The Dean’s List student excelled, even completing a project for the General Electric Co. He worked with a few other students to expand GE’s design of a miniature ultrasound system.
“Cory wanted to do more than just finish homework,” Ask recalled. “He wanted to do a great job in whatever he was working on. While at Penn College, he combined hard work and passion in a powerful way.
After graduating and a stint in the natural gas industry as a field engineer, Karges emigrated to Florida where he got a job as a design engineer for a manufacturer of architectural specialties, including signage. . In March 2018, he found his place at Sign Producers.
“It’s a team-oriented place. We all work on everything together. We are all going to make sure that each of us succeeds here, which is much better than feeling like the only one responsible for something,” Karges said.
“It has always been about family and quality. It’s because we set ourselves such high standards that we employ the best talent in the sign industry,” said Daniel Scimé, Director of Sign Producers. “Cory is part of that and helps us achieve the highest level of creativity and quality that we believe our customers deserve. He is instrumental in what we do at Sign Producers.
Design decisions should consider more than aesthetics. Signaling hardware and quality of engineering are also key considerations.
For example, attractions at Universal like Skull Island: Reign of Kong and Hagrid’s Magical Creatures Motorbike Adventure require wooden signage. However, wood is prohibited in the park due to the risk of fire. Instead, Sign Producers substitutes polygem epoxy, an artistic concrete, to mimic the look of wood.
Whether polygem epoxy, aluminum or steel, the signage is designed to “five times what it would actually take to fail,” according to Karges. The panels must be able to withstand tropical storms and hurricanes in Florida and earthquakes in California.
Karges is aware of the engineering and manufacturing process since Sign Producers’ manufacturing wing – consisting of a machine shop, welding stations, CNC routers and paint booths – is located just after his office space.

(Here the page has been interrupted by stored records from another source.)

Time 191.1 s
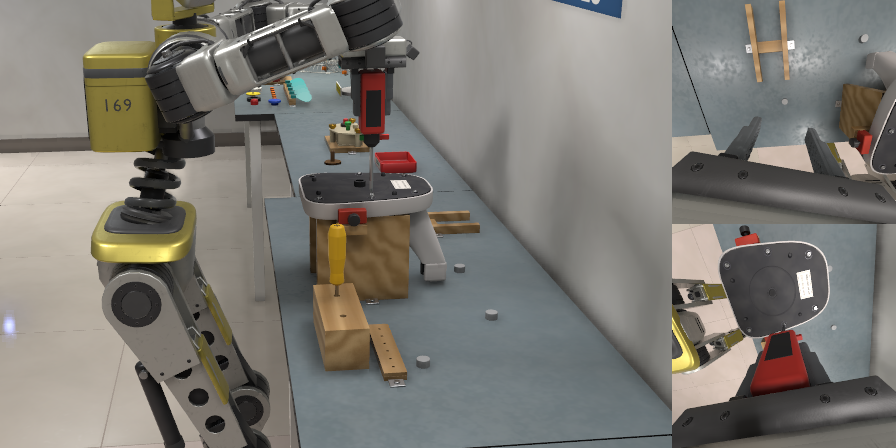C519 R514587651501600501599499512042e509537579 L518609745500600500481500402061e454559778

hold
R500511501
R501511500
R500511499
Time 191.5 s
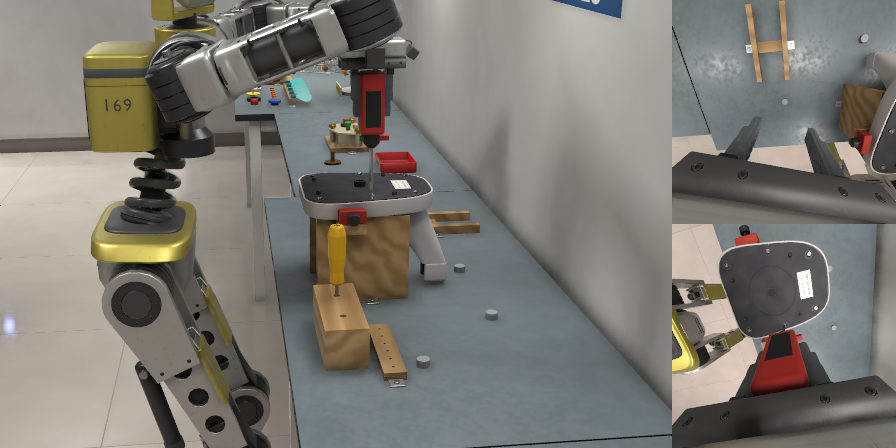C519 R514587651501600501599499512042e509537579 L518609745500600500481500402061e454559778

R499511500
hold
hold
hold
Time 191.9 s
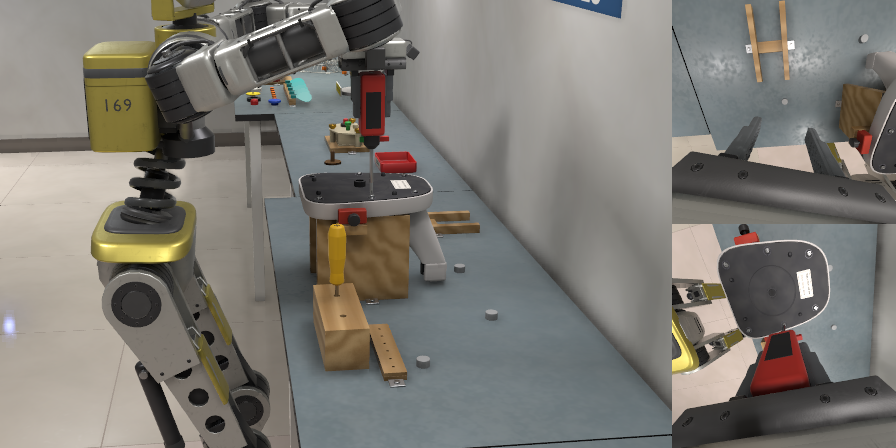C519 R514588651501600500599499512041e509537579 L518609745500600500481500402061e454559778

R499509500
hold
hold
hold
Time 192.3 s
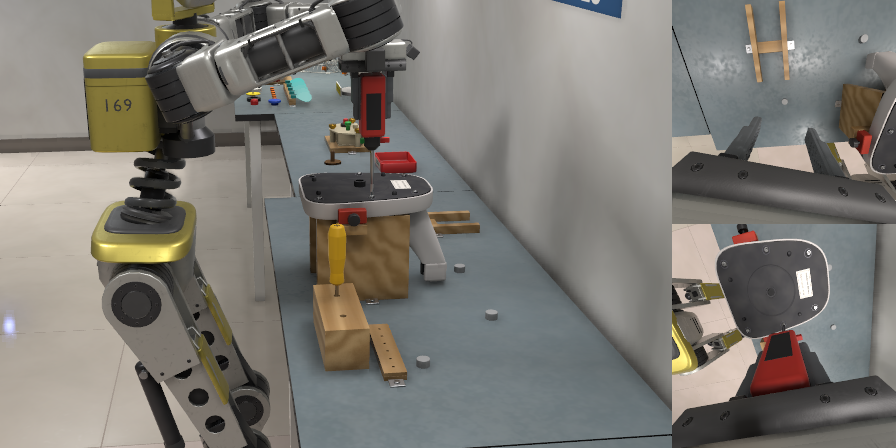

“If I have a problem or need to know something, I walk through a door and ask the right people, and it’s resolved almost immediately, which is cool,” Karges said. “And it’s always a chance to learn something.”

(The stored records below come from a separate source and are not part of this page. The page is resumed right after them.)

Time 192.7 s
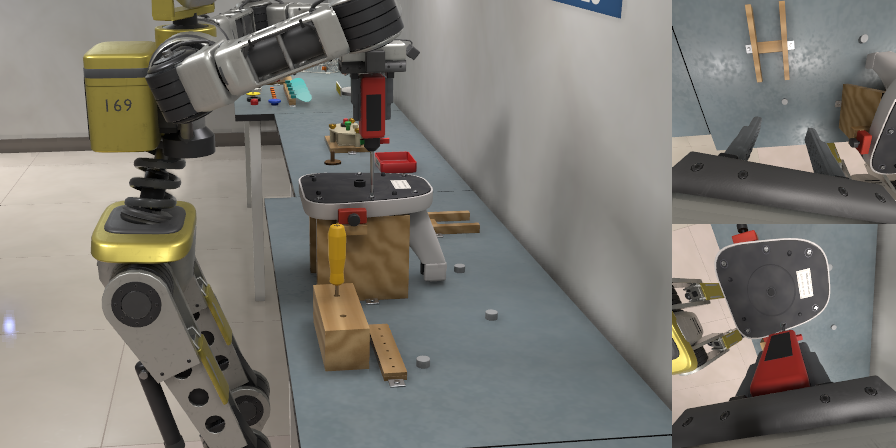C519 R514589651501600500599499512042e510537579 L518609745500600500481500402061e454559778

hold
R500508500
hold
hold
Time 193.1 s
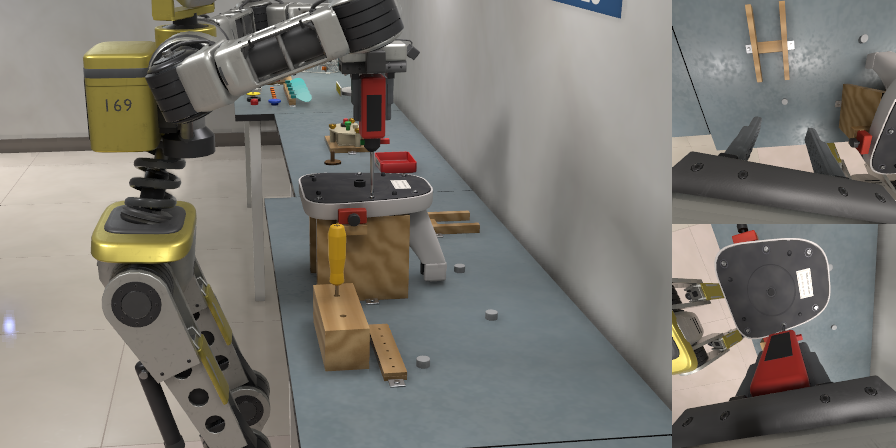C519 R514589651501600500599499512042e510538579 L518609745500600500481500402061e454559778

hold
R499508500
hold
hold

His most recent project at Universal was the marquee for The Bourne Stuntacular, a live-action stunt show debuting this spring based on the “Jason Bourne” film franchise. The design — featuring the attraction’s title in three shades of blue and varying amounts of raised lettering — was fun and thought-provoking, according to Karges. So kept the job secret. Theme parks don’t want the public to know about upcoming attractions until an official announcement is made.

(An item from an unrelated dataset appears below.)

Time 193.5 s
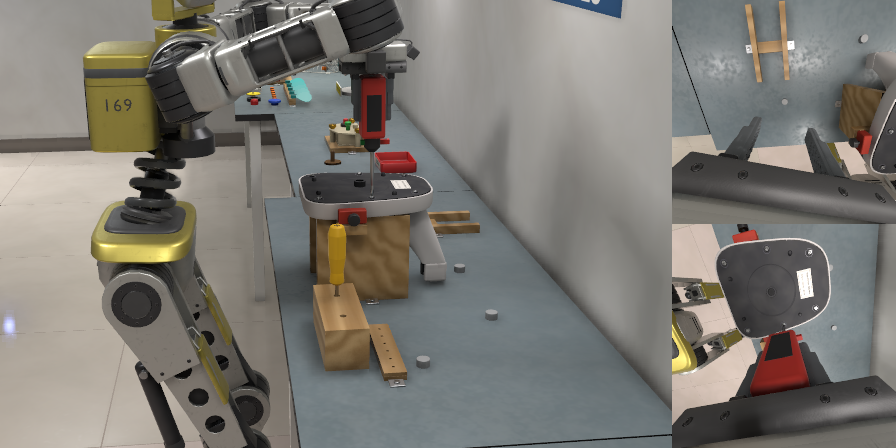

“You work on panels for things you can’t talk about, which is sometimes the hardest part of the job,” Karges said with a smile. “The new Harry Potter ride was quiet for two years while we were working on it.”
To prove his point, Karges happily anticipated any talk of future projects with Universal and Disney.
“We have a lot of exciting things to come. That’s all I can say.”
Once again, Cory Karges didn’t want to stand out – but his work will for generations to come.